While advocating the cause of the black masses, McKay leaves the reader confused at times about his social policy. Latnah, the quintessential black mother-figure, is deserted by Banjo for Chère Blanche, the “pink sow”; and after loving and nursing, feeding and housing him, she is unceremoniously left in the Ditch while he and Ray head off on their continuing odyssey. In his fiction, as in his personal life, McKay was unable (until Banana Bottom) to develop a lasting black married relationship. Ironically, it is Latnah who criticizes Banjo for his lack of race pride—the one thing that he thought that he exemplified.

In his unpublished “Romance in Marseilles” and “Harlem Glory” (both written some time after 1935, when he was already in declining health, fortune, and reputation as a Harlem Renaissance writer), McKay tried to recapture the spirit of the two cities and their black communities, but he was too far from his sources in time and geography, and the novellas lack the qualities of the earlier works. One short story, “Dinner at Douarnenez,” which was first published in 1985, conveys McKay’s deep attachment to France and his belief that blacks have generally been more welcome there than in other countries. Most of the social and political topics that Ray addresses are the subjects of articles in The Liberator and Amsterdam News, for which McKay worked as a journalist; many of them were treated also in The Negroes in America (1979), which McKay wrote when he visited the Soviet Union in 1922-1923 but which remained unpublished until its discovery decades later among some materials in the New York Public Library.

Bibliography

Cooper, Wayne F. Claude McKay: Rebel Sojourner in the Harlem Renaissance: A Biography. Baton Rouge: Louisiana State University Press, 1987. Traces McKay’s life from his birth in Jamaica through his years in America and England and his journey to Russia as well as his eventual conversion to Catholicism. A chapter is devoted to the period in which he wrote Banjo.

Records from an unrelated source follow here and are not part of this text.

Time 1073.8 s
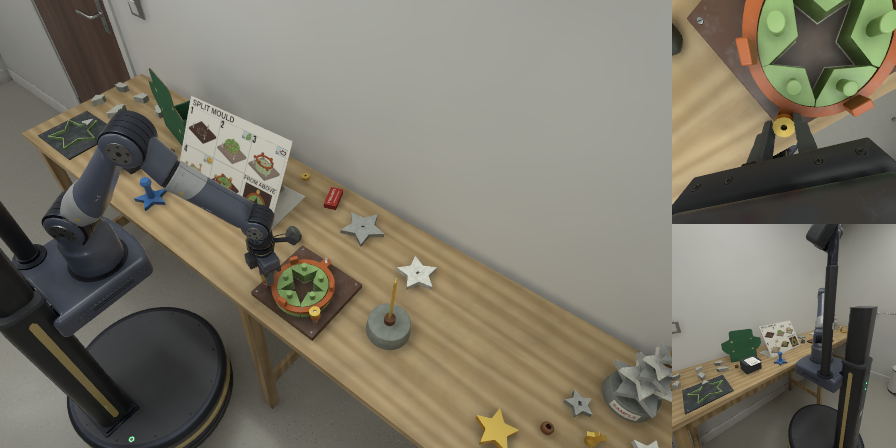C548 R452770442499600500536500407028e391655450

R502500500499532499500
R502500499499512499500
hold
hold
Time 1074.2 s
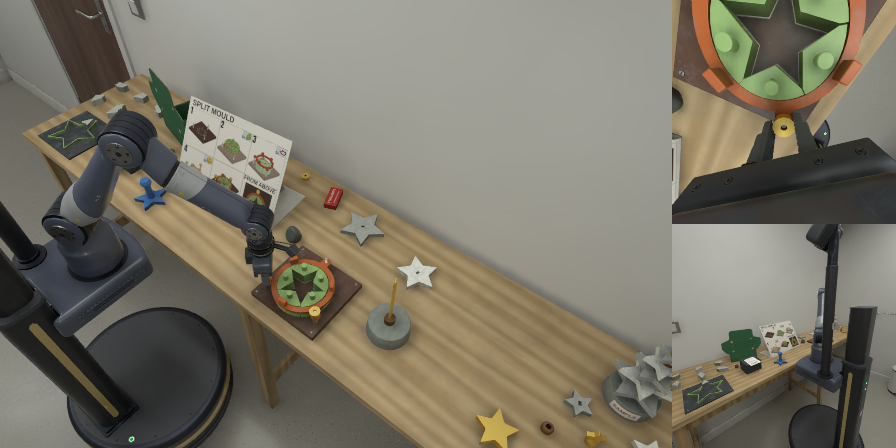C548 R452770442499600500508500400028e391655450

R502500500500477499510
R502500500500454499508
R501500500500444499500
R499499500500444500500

Draper, James P., ed. Black Literature Criticism. 3 vols. Detroit: Gale Research, 1992. Includes an extensive biographical profile of McKay and excerpts from criticism on his works.

Giles, James R. Claude McKay. Boston: Twayne, 1976. Giles provides a critical and interpretive study of McKay, with a close reading of his major works, a solid bibliography, and complete notes and references.

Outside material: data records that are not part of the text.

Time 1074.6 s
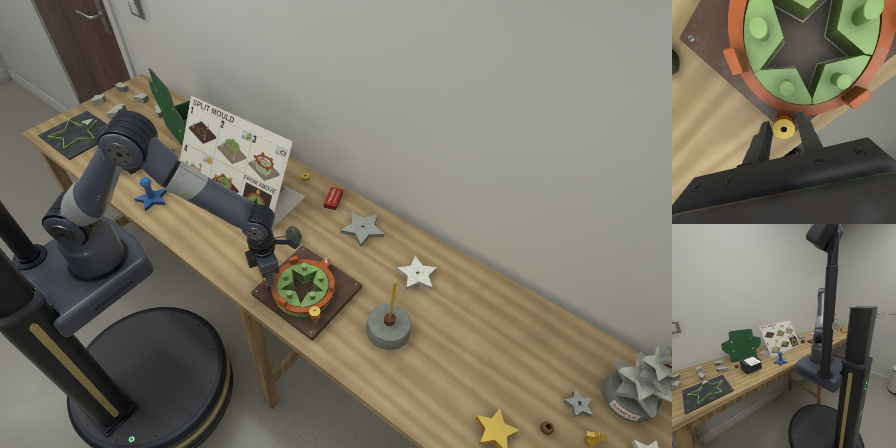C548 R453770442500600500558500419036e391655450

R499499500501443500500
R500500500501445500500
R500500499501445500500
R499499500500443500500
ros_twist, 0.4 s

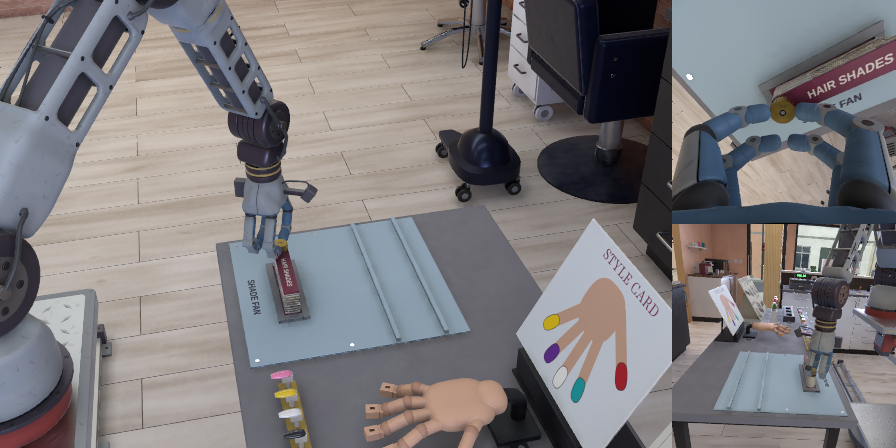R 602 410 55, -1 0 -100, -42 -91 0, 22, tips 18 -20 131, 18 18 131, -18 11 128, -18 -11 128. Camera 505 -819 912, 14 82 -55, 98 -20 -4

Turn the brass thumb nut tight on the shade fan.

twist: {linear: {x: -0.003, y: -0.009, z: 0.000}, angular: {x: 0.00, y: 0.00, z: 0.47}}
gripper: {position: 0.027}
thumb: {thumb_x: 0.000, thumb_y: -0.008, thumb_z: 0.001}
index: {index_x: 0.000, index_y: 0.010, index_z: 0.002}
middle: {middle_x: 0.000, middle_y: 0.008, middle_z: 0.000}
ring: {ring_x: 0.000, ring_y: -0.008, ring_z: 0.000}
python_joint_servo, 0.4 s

Tillery, Tyrone. Claude McKay: A Black Poet’s Struggle for Identity. Amherst: University of Massachusetts Press, 1992. Tillery’s biography is a well-documented and fascinating study of McKay’s life. Focuses on McKay’s turbulent life and personality and examines his various associations with black radicalism, socialism, and communism and his ultimate rejection of them for the refuge of the Catholic church.